Historical population
| Census | Pop. | Note | %± |
| 1860 | 594 |  | — |
| 1870 | 672 |  | 13.1% |
| 1880 | 689 |  | 2.5% |
| 1890 | 692 |  | 0.4% |
| 1900 | 809 |  | 16.9% |
| 1910 | 865 |  | 6.9% |
| 1920 | 877 |  | 1.4% |
| 1930 | 799 |  | −8.9% |
| 1940 | 803 |  | 0.5% |
| 1950 | 870 |  | 8.3% |
| 1960 | 996 |  | 14.5% |
| 1970 | 1,013 |  | 1.7% |
| 1980 | 1,019 |  | 0.6% |
| 1990 | 957 |  | −6.1% |
| 2000 | 915 |  | −4.4% |
| 2010 | 799 |  | −12.7% |
| 2020 | 704 |  | −11.9% |
U.S. Decennial Census

==Geography==
Avon is located in northwestern Fulton County at (40.662254, -90.435485). A small portion of the village extends west into Warren County. Illinois Route 41 passes through the village, leading north 21 mi to Galesburg and southwest 10 mi to Bushnell.
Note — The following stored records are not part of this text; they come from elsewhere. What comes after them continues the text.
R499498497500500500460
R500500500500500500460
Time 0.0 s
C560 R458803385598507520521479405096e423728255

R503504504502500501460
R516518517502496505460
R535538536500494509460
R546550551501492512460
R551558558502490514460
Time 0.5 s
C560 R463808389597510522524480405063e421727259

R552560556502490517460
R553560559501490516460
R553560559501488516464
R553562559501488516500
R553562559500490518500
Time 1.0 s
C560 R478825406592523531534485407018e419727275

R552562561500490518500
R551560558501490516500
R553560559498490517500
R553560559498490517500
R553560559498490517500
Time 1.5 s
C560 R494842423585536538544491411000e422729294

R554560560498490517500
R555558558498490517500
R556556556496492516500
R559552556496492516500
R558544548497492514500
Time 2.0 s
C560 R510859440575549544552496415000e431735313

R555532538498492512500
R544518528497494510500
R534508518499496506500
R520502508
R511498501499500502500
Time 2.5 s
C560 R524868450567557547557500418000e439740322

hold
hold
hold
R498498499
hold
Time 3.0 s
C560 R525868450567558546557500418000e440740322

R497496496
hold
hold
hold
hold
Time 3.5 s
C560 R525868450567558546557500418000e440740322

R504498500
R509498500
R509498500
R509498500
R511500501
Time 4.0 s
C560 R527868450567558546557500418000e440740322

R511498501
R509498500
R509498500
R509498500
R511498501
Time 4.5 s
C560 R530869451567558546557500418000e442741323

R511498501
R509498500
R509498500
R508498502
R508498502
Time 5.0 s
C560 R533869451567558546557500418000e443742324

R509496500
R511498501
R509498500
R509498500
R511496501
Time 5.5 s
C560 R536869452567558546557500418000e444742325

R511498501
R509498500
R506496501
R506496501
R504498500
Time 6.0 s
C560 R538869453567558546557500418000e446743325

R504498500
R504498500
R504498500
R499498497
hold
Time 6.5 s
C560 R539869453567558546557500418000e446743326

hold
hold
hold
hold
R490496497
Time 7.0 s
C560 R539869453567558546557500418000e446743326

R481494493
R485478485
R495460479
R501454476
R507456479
According to the 2021 census gazetteer files, Avon has a total area of 0.44 sqmi, all land.

===Climate===

Climate data for Avon, Illinois, 1991–2020 normals, extremes 2000–present
| Month | Jan | Feb | Mar | Apr | May | Jun | Jul | Aug | Sep | Oct | Nov | Dec | Year |
| Record high °F (°C) | 63 (17) | 73 (23) | 81 (27) | 86 (30) | 97 (36) | 98 (37) | 102 (39) | 96 (36) | 99 (37) | 89 (32) | 77 (25) | 72 (22) | 102 (39) |
| Mean daily maximum °F (°C) | 30.8 (−0.7) | 35.5 (1.9) | 48.4 (9.1) | 61.8 (16.6) | 72.3 (22.4) | 80.5 (26.9) | 83.7 (28.7) | 82.3 (27.9) | 76.8 (24.9) | 64.2 (17.9) | 49.4 (9.7) | 36.4 (2.4) | 60.2 (15.6) |
| Daily mean °F (°C) | 21.9 (−5.6) | 26.1 (−3.3) | 37.4 (3.0) | 49.4 (9.7) | 60.7 (15.9) | 69.8 (21.0) | 73.0 (22.8) | 71.1 (21.7) | 63.9 (17.7) | 52.0 (11.1) | 39.0 (3.9) | 28.0 (−2.2) | 49.4 (9.6) |
| Mean daily minimum °F (°C) | 13.0 (−10.6) | 16.6 (−8.6) | 26.3 (−3.2) | 37.0 (2.8) | 49.1 (9.5) | 59.0 (15.0) | 62.3 (16.8) | 59.8 (15.4) | 51.0 (10.6) | 39.8 (4.3) | 28.5 (−1.9) | 19.5 (−6.9) | 38.5 (3.6) |
| Record low °F (°C) | −26 (−32) | −14 (−26) | −4 (−20) | −1 (−18) | 26 (−3) | 44 (7) | 48 (9) | 43 (6) | 31 (−1) | 20 (−7) | 2 (−17) | −12 (−24) | −26 (−32) |
| Average precipitation inches (mm) | 1.83 (46) | 1.84 (47) | 2.38 (60) | 3.62 (92) | 4.95 (126) | 4.38 (111) | 4.23 (107) | 3.67 (93) | 3.65 (93) | 2.85 (72) | 2.37 (60) | 1.86 (47) | 37.63 (954) |
| Average snowfall inches (cm) | 7.4 (19) | 6.0 (15) | 2.7 (6.9) | 1.1 (2.8) | 0.0 (0.0) | 0.0 (0.0) | 0.0 (0.0) | 0.0 (0.0) | 0.0 (0.0) | 0.0 (0.0) | 1.0 (2.5) | 5.8 (15) | 24.0 (61) |
| Average precipitation days (≥ 0.01 in) | 7.0 | 6.6 | 7.7 | 9.5 | 11.0 | 8.8 | 8.1 | 7.6 | 6.6 | 7.6 | 6.8 | 6.7 | 94.0 |
| Average snowy days (≥ 0.1 in) | 3.8 | 3.5 | 1.4 | 0.3 | 0.0 | 0.0 | 0.0 | 0.0 | 0.0 | 0.0 | 0.5 | 2.8 | 12.3 |
Source 1: NOAA
Source 2: National Weather Service

==Education==
It is in the Abingdon-Avon Community Unit School District 276.